MY KOLKATA EDUGRAPH
ADVERTISEMENT
Regular-article-logo Saturday, 14 June 2025

Hunt for clues in email, scooter

Read more below

NISHIT DHOLABHAI Published 16.07.11, 12:00 AM

New Delhi, July 15: Security agencies are following up on an email a Noida-based Hindi news channel received about an hour after Wednesday’s Mumbai blasts.

Union home secretary R.K. Singh told reporters that the email originated outside India. “It is being followed up,” he said.

“We take responsibility of today’s attack in Mumbai,” the email said in bold letters. The sender’s name was mentioned as “Telengana Agitation Movement (Terror Wing)”. Below the sender’s name was another outfit’s name: “TRS & JAC Joint action wing Hyderabad”.

The news channel got the email at 8.01pm. The first blast was at Opera House at 6.54pm.

Sources in the channel said the email was sent from an Internet Protocol (IP) address in Saudi Arabia. The IP address shows the city as Dammam, the third most important city after Riyadh and Jeddah.

Earlier emails, generally sent by the Indian Mujahideen, contained graphic description of atrocities on Muslims in India and clearly mentioned the outfit.

Sources warned that the email may have been sent only to divert attention of security agencies or could be a prank. There is also the possibility that the IP address was masked. Cyber terrorists have been known to send emails by masking the IP address. An email sent from Saudi Arabia, for instance, may actually have been sent from somewhere in Europe or Latin America.

In Mumbai, a scooter that was carrying a bomb has been identified at Zaveri Bazaar and its owner traced through the chassis number.

Nothing, however, has shown clinching evidence leading to the perpetrators although security agency officials maintain that the Indian Mujahideen remain the prime suspects.

Traces of TNT in the ammonium nitrate and fuel oil mixture have also thrown up questions. TNT was not found in earlier blasts.
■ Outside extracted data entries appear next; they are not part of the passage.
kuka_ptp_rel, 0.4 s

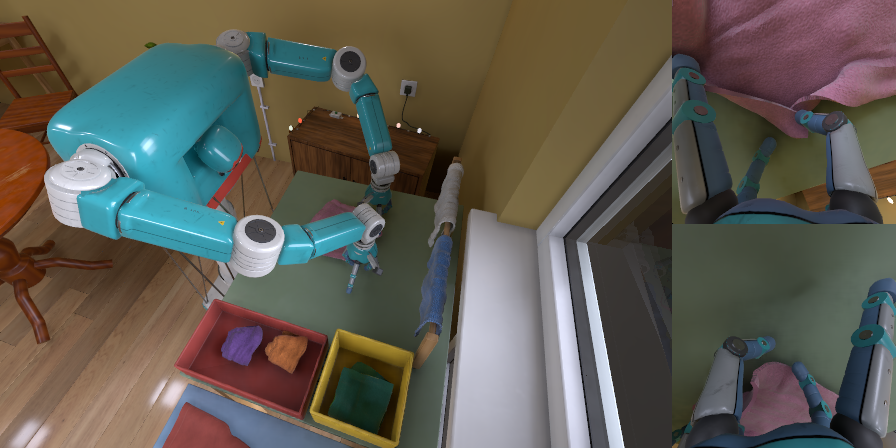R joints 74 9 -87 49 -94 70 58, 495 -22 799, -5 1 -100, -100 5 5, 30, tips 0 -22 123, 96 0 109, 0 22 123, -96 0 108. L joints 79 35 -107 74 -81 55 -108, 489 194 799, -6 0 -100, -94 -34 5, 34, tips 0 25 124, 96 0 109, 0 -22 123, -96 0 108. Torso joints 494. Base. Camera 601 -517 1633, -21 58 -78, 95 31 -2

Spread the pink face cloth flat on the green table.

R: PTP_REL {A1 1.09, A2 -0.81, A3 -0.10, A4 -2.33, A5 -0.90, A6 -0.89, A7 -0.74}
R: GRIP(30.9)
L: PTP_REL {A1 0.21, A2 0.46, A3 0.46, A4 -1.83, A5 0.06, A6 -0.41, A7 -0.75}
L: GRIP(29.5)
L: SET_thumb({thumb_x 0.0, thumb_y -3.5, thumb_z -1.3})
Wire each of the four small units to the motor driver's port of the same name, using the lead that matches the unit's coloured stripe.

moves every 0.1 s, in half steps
Although investigations are being done in a much more co-ordinated fashion than in the past, rain has destroyed some of the forensic evidence.

“Even now it is raining,” an official said from Mumbai, ruing the limitations in collecting forensic evidence. He, however, said that learning from past experiences, the different agencies such as the police, the NIA, forensic experts, the NSG and intelligence agencies are operating in a “professional” manner.

Home secretary Singh said the CCTV footage of the three blast sites was being scrutinised by the investigators and they were going through the 11 CDs made from it. “Now, we have all the people and the faces that appeared, who have to be recognised by local people to see if they are locals or outsiders,” he said.